Specifically, we wonder what the mean and standard deviation is for the durations of (sequences of) blocks and windows, for randomly picked windows in the future, taking into account that the difficulties for those windows are also subject to randomness.
2. Introduction
The exact process studied is this:
- There is a fixed hash rate of $h$ hashes per time unit.
-
A window is a sequence of $n$ blocks (with $n>2$). Block number $i$ is part of window number $j = {\lfloor}i/n{\rfloor}$. In Bitcoin $n$ is 2016.
-
Every window $j$ (and every block in that window) has an associated difficulty $D_j$.
-
Every block $i$ has a length $L_i$, which is how long it took to produce the block. $L_i$ follows an exponential distribution: $L_i \sim \text{Exp}(\lambda = h/D_{\lfloor i/n \rfloor})$, independent from the lengths of all other blocks. Since the mean of an exponential distribution is $λ^{-1}$, the expected length of a block is $D_{\lfloor i/n \rfloor}/h$, which means the expected number of hashes for a block is $D_{\lfloor i/n \rfloor}$. The notion of difficulty in actual Bitcoin has an additional constant factor (roughly $2^{32}$), but that factor is not relevant for this discussion, so we ignore it here.
-
The total length of a window is defined as the sum of the lengths of the blocks in it, $$W_j = \sum_{i=jn}^{jn+n-1} L_i$$ Because the length of a window excluding its last block is relevant as well, we also define $$W^\prime_j = W_j - L_{jn+n-1} = \sum_{i=jn}^{jn+n-2} L_i$$
-
The difficulty adjusts every $n$ blocks, aiming for roughly one block every $t$ time units. Specifically, $D_{j+1} = D_j tn / W^\prime_j$, or the difficulty gets multiplied by $tn$ (the expected time a window takes) divided by $W^\prime_j$ (the time between the first and last block in the window, but not including the time until the first block of the next window). In Bitcoin $t$ is 600 seconds, and thus $tn$ is 2 weeks.
-
The initial difficulty $D_0$ is a given constant value $d_0$. All future difficulties are necessarily random variables (as they depend on $W^\prime_j$, which depend on $L_i$, which are random).

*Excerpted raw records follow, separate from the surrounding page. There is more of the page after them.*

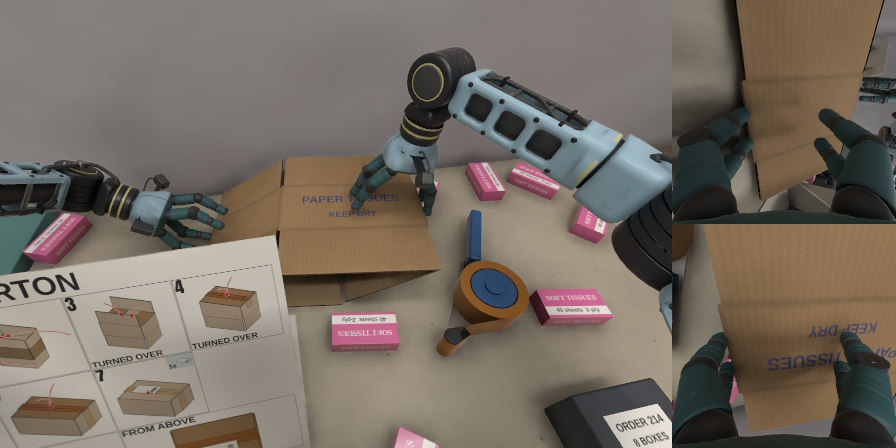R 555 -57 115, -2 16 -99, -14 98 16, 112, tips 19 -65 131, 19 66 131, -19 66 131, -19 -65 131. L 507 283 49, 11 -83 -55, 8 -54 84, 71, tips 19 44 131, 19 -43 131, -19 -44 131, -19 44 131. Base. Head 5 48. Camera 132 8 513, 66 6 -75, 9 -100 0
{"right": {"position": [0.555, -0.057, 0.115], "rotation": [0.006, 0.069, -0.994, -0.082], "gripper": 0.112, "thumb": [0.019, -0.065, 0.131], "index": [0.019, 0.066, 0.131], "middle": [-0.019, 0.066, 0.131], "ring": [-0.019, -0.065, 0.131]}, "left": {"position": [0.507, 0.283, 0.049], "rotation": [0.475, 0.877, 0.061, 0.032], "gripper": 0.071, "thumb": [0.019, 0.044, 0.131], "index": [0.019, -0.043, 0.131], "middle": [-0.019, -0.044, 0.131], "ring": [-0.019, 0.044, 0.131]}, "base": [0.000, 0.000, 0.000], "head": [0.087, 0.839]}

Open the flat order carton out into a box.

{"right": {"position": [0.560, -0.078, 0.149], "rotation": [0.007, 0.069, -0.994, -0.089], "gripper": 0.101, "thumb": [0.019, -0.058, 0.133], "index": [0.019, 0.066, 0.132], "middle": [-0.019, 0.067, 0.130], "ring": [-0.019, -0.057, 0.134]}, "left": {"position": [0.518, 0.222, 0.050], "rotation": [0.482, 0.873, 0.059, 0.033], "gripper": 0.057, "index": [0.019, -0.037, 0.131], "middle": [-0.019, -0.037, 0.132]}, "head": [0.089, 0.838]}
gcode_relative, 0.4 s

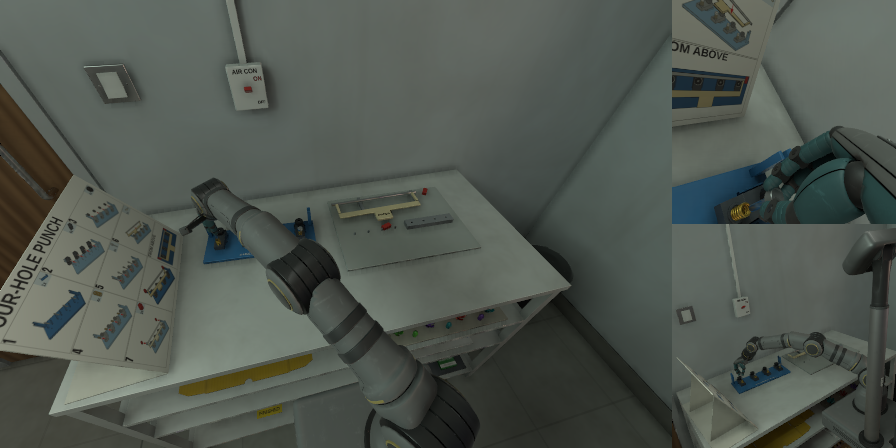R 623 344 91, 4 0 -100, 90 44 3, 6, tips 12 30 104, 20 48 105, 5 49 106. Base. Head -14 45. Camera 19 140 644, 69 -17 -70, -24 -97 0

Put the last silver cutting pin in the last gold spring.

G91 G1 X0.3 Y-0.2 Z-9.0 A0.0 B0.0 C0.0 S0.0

3. Probability distribution of difficulties $D_i$
The description above uses a random variable ($D_{\lfloor i/n \rfloor}$) in the parameterization of $L_i$'s probability distribution. This makes reasoning complicated. To address this, we introduce simpler "base" random variables: $B_i = hL_i / D_i$, representing how "stretched" the number of hashes needed was compared to the difficulty. Due to the fact that the $\lambda$ parameter of the exponential distribution is an inverse scale parameter, this means $$B_i \sim \text{Exp}(\lambda = 1)$$ for all $i$. All these $B_i$ variables, even across windows, are identically distributed. Furthermore, they are all independent from one another. Analogous to the $W_j$ and $W^\prime_j$ variables, we also introduce variables to express how many hashes each window required, relative to the number of hashes expected based on their difficulty: $$A_j = hW_j/D_j = \sum_{i=nj}^{n(j+1)-1} B_i$$ $$A^\prime_j = hW^\prime_j/D_j = \sum_{i=nj}^{n(j+1)-2} B_i$$ These variables are i.i.d. (independent and identically distributed) within their sets, and more generally independent from one another unless they are based on overlapping $B_i$ variables. Furthermore, together, the $B_i$ variables are all the randomness in the system; as we'll see later, all other random variables can be written as deterministic functions of them.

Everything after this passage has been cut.